Suite à la publication d’un article remarqué dans la Frankfurter Allgemeinen Zeitung intitulé Für einen Kurswechsel in der Europa-Politik le 4 août dernier, Julian Nida-Rümelin était l’invité du SPD à Munich fin novembre pour parler d’Europe.

La casse sociale opérée en Allemagne dans les années 1990-2000 a été insufflée par le chancelier Gerhard Schröder (SPD), et poursuivie par le gouvernement conservateur d’Angela Merkel (jos à 400 €, suppression du Mindestlohn, pari sur des segments industriels ultra pointus et spécialisés et stratégie puissante à l’exportation par branche). Elle a fait de l’Allemagne un compétiteur économique redoutable qui a fini par mettre à genou ses partenaires européens et lui donne un pouvoir sans précédent dans le cadre de l’Union Européenne.

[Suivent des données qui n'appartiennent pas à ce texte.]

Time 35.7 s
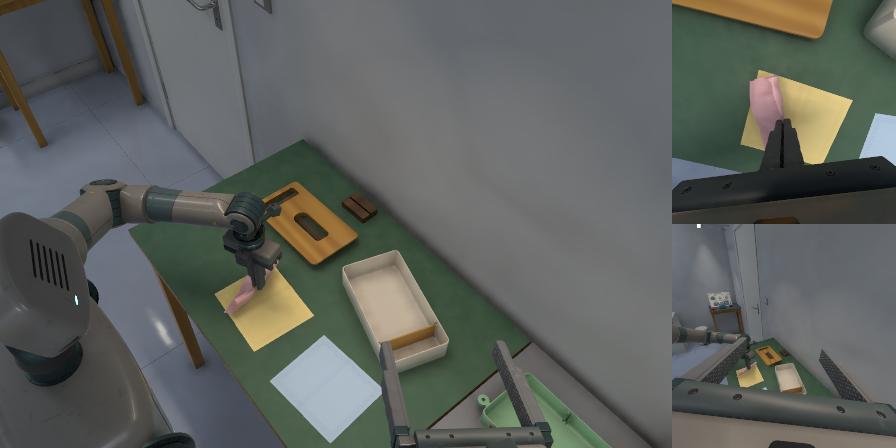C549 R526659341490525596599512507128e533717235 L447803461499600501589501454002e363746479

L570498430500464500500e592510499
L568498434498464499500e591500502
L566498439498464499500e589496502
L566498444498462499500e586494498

Julian Nida-Rümelin lui, considère que  ces stratégies individuelles ont atteint leurs limites dans le cadre de l’union monétaire. Il milite pour un changement d’orientation de la politique européenne menée jusqu’ici et critique fortement les choix de la chancelière Angela Merkel dans la gestion de la crise qui ravage les pays du sud de l’Europe.

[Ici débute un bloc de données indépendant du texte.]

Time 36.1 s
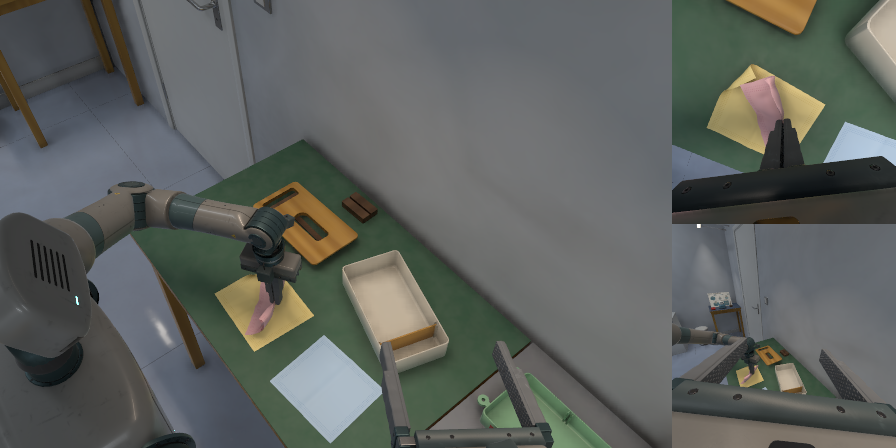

Plus qu’appréciable, l’orateur commence par insister sur les faits : on parle de crise en Europe, de « crise de la dette » et beaucoup de la responsabilité de la Grèce dans cette tempête en raison de la mauvaise gestion de ses comptes publics. Si la crise touche effectivement l’Europe, que la Grèce est un état gangréné par la corruption, le clientélisme et une économie souterraine démesurée, il est effectivement judicieux de rappeler  que la Grèce n’est pas à l’origine de cette crise mais bien les États-Unis : c’est avec l’effondrement du système de prêts immobiliers à risque américain, la fameuse crise des subprimes que tout a démarré. Oui, rappelons que la planète entière, à commencer par le peuple grec livré à lui-même et sans avenir, mais aussi les espagnols, les portugais et les italiens qui payent le prix fort de l’inconscience ultra-libérale américaine qui continue de se refuser à toute régulation des marchés et qui vit entièrement à crédit dans des proportions démentes.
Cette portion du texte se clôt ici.